Pierre Andreani, Monologue à la lanterne

L’expo­si­tion abso­lue du lan­gage à lui-même

Pierre Andreani sait main­te­nir le lan­gage dans son état d’agitation en ce qui tient d’une auto­bio­graphe para­doxale où le nar­ra­teur “ému, fou, dis­so­cié” ampli­fie ce qui jaillit de sa vie inté­rieure là où la nos­tal­gie est méta­mor­pho­sée par lan­gage réso­nant.
Il crée la loi d’un régime “sen­ti­men­tal” décrit par Schil­ler en amont du roman­tisme alle­mand. Ce régime est moins celui des rêve­ries que des cauchemars.

Le “mono­logue” pos­sède une capa­cité for­ma­trice loin de la solen­nité et la pose, ces mala­dies chro­niques de ce qui touche à la lit­té­ra­ture. Les symp­tômes d’affaissement n’atteignent donc que l’existence du nar­ra­teur vel­léi­taire, valé­tu­di­naire, inadapté. Mais son lan­gage les relève, les rééqui­libre. D’où cette néces­saire explo­sion en un énoncé battu par un effort de style via les choses et les évè­ne­ments les plus bruts.

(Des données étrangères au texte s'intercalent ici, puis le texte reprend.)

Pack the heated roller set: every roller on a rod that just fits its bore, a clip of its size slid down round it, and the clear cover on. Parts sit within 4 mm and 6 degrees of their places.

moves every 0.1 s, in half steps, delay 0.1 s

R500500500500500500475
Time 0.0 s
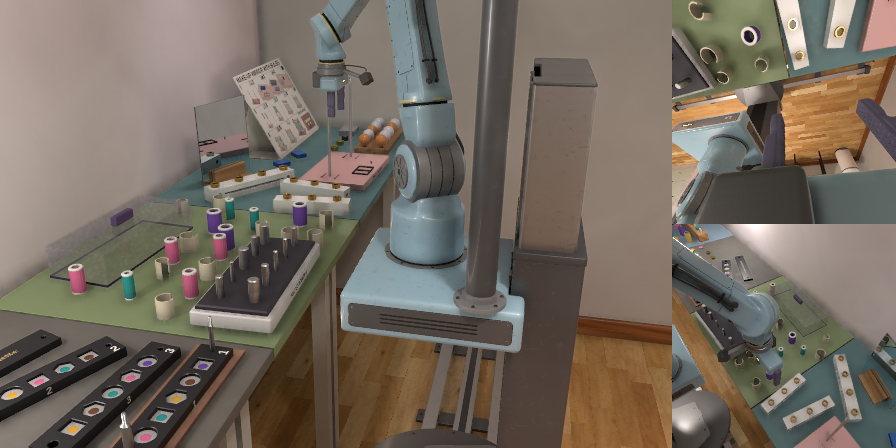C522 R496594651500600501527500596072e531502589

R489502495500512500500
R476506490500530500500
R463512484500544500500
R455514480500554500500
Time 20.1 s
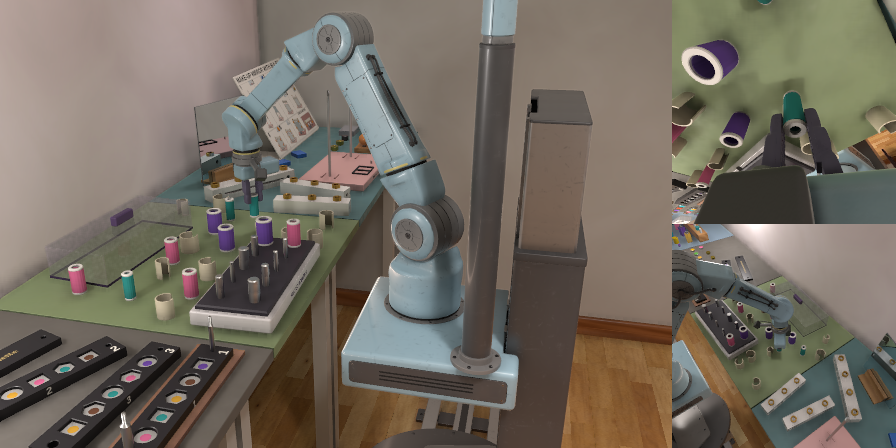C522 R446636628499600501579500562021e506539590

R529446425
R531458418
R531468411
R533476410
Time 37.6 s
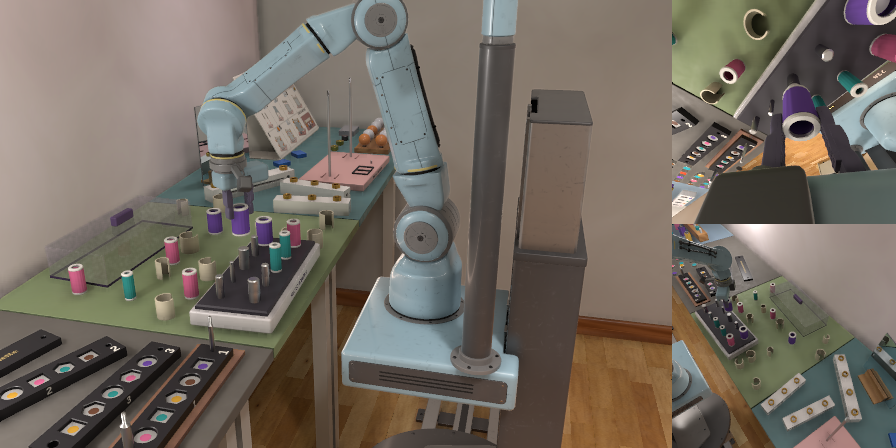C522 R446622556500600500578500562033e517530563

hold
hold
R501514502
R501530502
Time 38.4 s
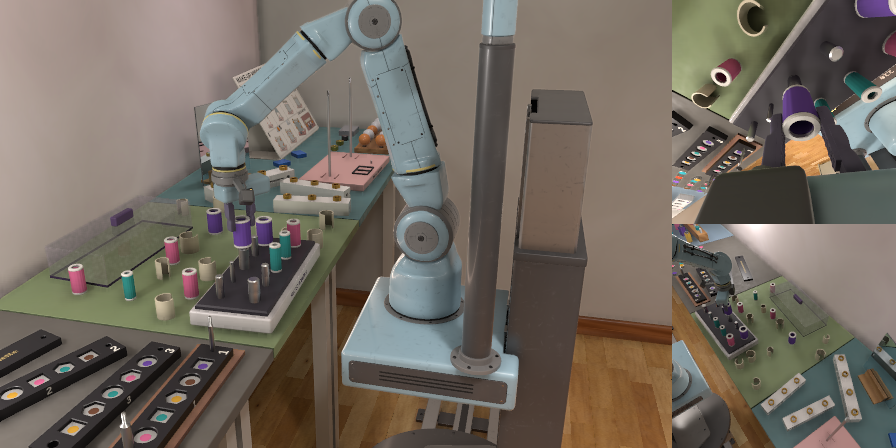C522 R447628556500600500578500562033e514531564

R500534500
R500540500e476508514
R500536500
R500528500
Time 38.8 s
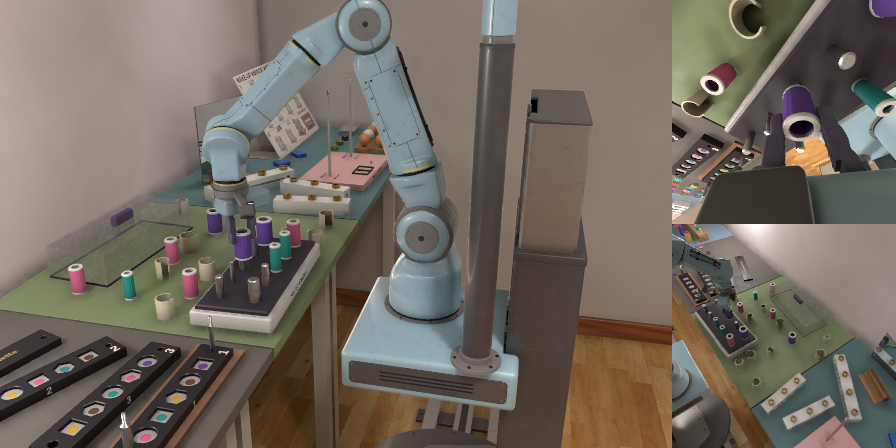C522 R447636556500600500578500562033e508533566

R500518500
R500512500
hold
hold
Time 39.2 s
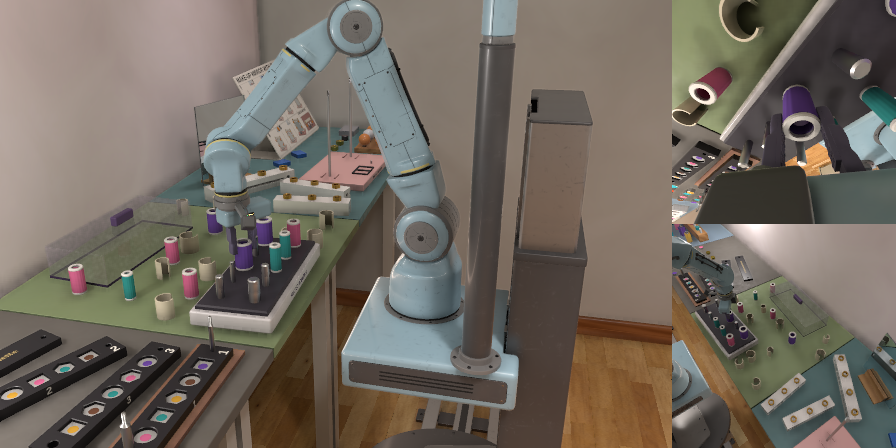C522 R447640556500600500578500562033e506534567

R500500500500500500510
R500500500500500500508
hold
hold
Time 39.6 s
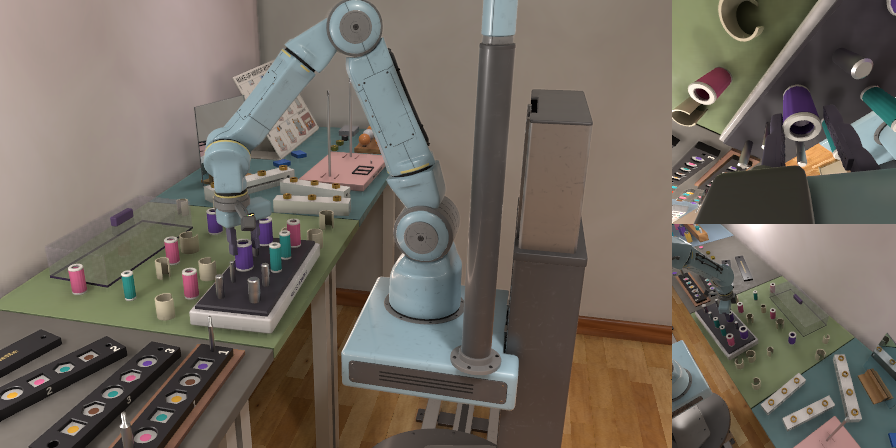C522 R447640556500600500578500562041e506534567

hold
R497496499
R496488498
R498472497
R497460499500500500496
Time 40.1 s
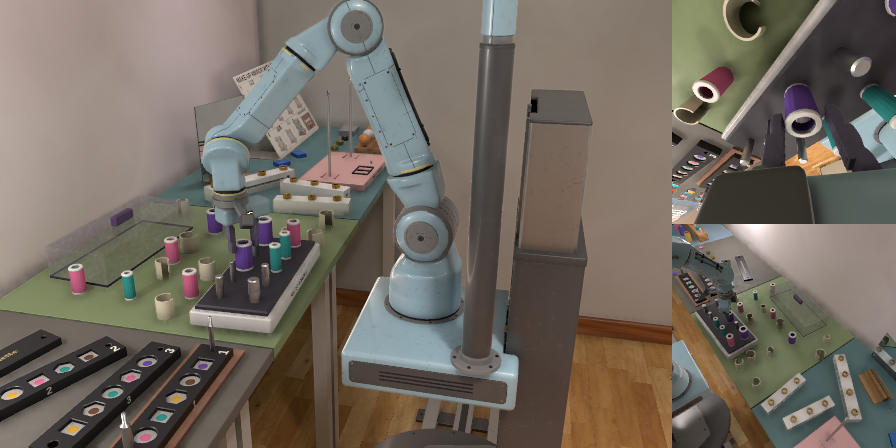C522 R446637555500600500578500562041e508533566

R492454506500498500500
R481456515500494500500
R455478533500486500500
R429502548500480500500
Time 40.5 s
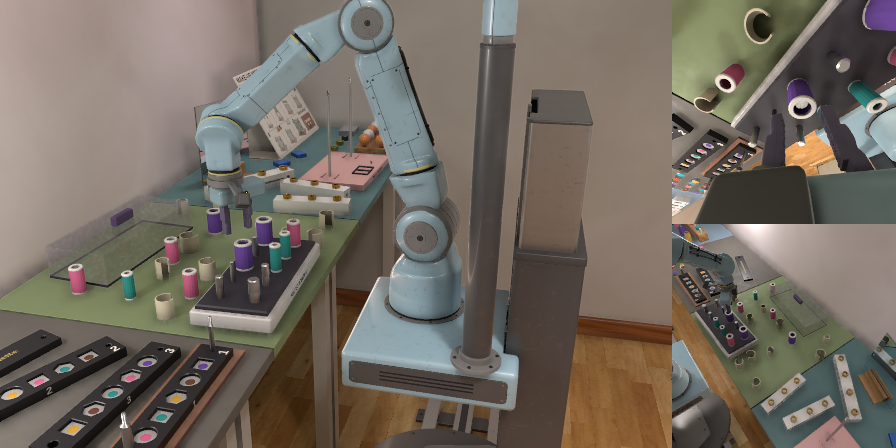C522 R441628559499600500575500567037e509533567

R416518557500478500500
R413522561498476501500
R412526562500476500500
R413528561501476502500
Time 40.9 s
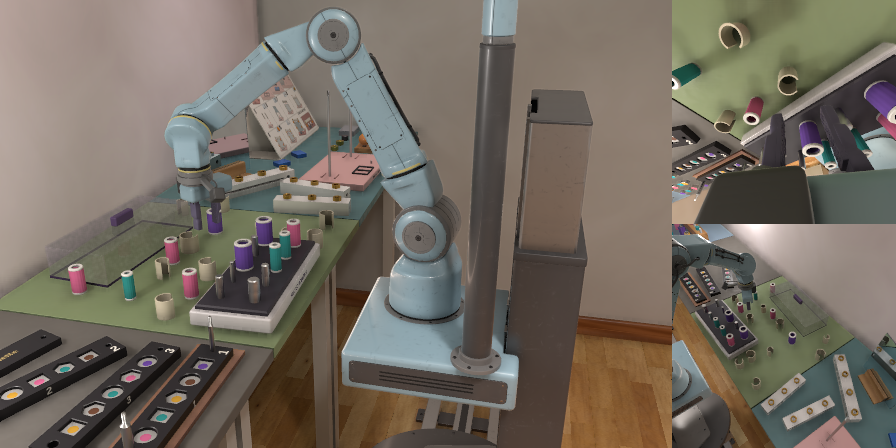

Appa­raît non seule­ment l’air du temps “au milieu des années deux-mille”, mais ce qui le com­prime et oppresse la pos­si­bi­lité même qu’il y ait du sens. L’ombre qui le tra­verse devient une force dont les cendres brûlent : le redé­part d’un feu est tou­jours pos­sible, car l’écriture résiste dans le chant d’une telle prose où le fond d’émission humaine conti­nue.
Elle nous dis­pose à regar­der non seule­ment le nar­ra­teur mais à affron­ter le réel souf­frant dans lequel nous nous retrou­vons. Car il y a bien des échos entre ce que dit le héros et ce que nous avons pu éprou­ver dans un monde où les nan­tis font la loi.

L’humi­lia­tion du nar­ra­teur engendre ainsi une affir­ma­tion qui ne bas­cule pas dans la néga­tion parce que le texte crée l’exposition abso­lue du lan­gage à lui-même de même qu’une dis­po­si­tion abso­lue du lan­gage au monde. Si bien que celui qui se dit inca­pable de pas­ser à l’acte, en un tel soli­loque, ré-articule l’existence.  Un tel “ratage” demeure épique par effet de la prose magi­que­ment exemp­tée d’une ten­dance aux signi­fi­ca­tions vagues.
Le lan­gage reste une veille en un pou­voir for­ma­teur de la réso­nance au sein même du chaos qu’Andreani remue. Et ce, pour reprendre pied et existence.

jean-paul gavard-perret

Pierre Andreani, Mono­logue à la lan­terneEdi­tions Douro, coll. Bleue Tur­quin, Paris, 2021, 84 p. — 16,00 €.